吉林大学学报(理学版)
吉林大學學報(理學版)
길림대학학보(이학판)
JOURNAL OF JILIN UNIVERSITY(SCIENCE EDITION)
2009年
6期
1165-1171
,共7页
Logistic死亡率%脉冲免疫接种%全局渐近稳定性%持久性%周期解
Logistic死亡率%脈遲免疫接種%全跼漸近穩定性%持久性%週期解
Logistic사망솔%맥충면역접충%전국점근은정성%지구성%주기해
Logistic death rate%impulsive vaccination%global asymptotic stability%permanence%periodic solution
建立了一类具有一般Logistic死亡率和标准传染率的SIRS传染病模型, 在脉冲免疫接种条件下, 利用离散动力系统的频闪映射方法, 得到了系统的无病周期解. 运用Floquet乘子理论和脉冲微分方程比较定理, 证明了该周期解的全局渐近稳定性, 并获得了系统一致持续生存的条件. 结果表明, 为了阻止疾病流行, 需要选择恰当的脉冲接种率和脉冲免疫接种周期.

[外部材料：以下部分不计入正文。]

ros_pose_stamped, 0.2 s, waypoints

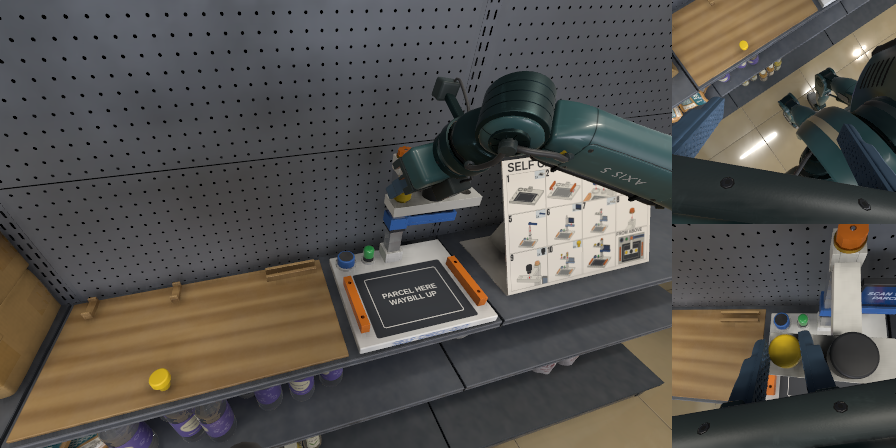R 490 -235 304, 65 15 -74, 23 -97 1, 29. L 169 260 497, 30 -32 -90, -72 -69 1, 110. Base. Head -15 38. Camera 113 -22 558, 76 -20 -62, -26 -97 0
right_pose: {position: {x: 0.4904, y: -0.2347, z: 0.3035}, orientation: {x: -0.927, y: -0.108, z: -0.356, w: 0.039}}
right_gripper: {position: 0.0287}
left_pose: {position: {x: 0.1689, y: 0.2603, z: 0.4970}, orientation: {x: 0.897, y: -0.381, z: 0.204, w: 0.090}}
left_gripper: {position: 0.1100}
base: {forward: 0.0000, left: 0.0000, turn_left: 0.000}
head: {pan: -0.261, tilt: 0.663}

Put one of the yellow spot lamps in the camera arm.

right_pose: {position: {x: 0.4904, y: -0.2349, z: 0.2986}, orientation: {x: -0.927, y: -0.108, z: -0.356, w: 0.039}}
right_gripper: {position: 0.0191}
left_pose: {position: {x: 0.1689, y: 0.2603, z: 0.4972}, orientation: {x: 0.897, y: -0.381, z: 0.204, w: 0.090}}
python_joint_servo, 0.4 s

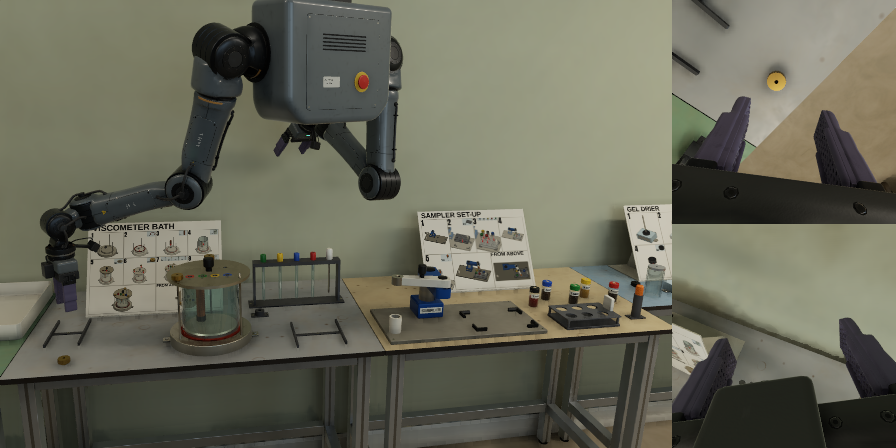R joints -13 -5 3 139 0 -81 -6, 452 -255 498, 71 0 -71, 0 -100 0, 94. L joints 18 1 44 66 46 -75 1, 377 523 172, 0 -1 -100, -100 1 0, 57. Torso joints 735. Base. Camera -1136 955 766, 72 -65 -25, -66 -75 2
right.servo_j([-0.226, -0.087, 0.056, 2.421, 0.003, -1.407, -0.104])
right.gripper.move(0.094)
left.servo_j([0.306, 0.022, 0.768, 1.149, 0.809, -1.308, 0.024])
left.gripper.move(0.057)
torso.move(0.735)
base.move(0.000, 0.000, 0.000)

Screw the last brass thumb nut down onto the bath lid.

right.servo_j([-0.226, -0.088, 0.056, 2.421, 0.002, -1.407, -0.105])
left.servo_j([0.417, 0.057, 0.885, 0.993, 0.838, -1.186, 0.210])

建立瞭一類具有一般Logistic死亡率和標準傳染率的SIRS傳染病模型, 在脈遲免疫接種條件下, 利用離散動力繫統的頻閃映射方法, 得到瞭繫統的無病週期解. 運用Floquet乘子理論和脈遲微分方程比較定理, 證明瞭該週期解的全跼漸近穩定性, 併穫得瞭繫統一緻持續生存的條件. 結果錶明, 為瞭阻止疾病流行, 需要選擇恰噹的脈遲接種率和脈遲免疫接種週期.
건립료일류구유일반Logistic사망솔화표준전염솔적SIRS전염병모형, 재맥충면역접충조건하, 이용리산동력계통적빈섬영사방법, 득도료계통적무병주기해. 운용Floquet승자이론화맥충미분방정비교정리, 증명료해주기해적전국점근은정성, 병획득료계통일치지속생존적조건. 결과표명, 위료조지질병류행, 수요선택흡당적맥충접충솔화맥충면역접충주기.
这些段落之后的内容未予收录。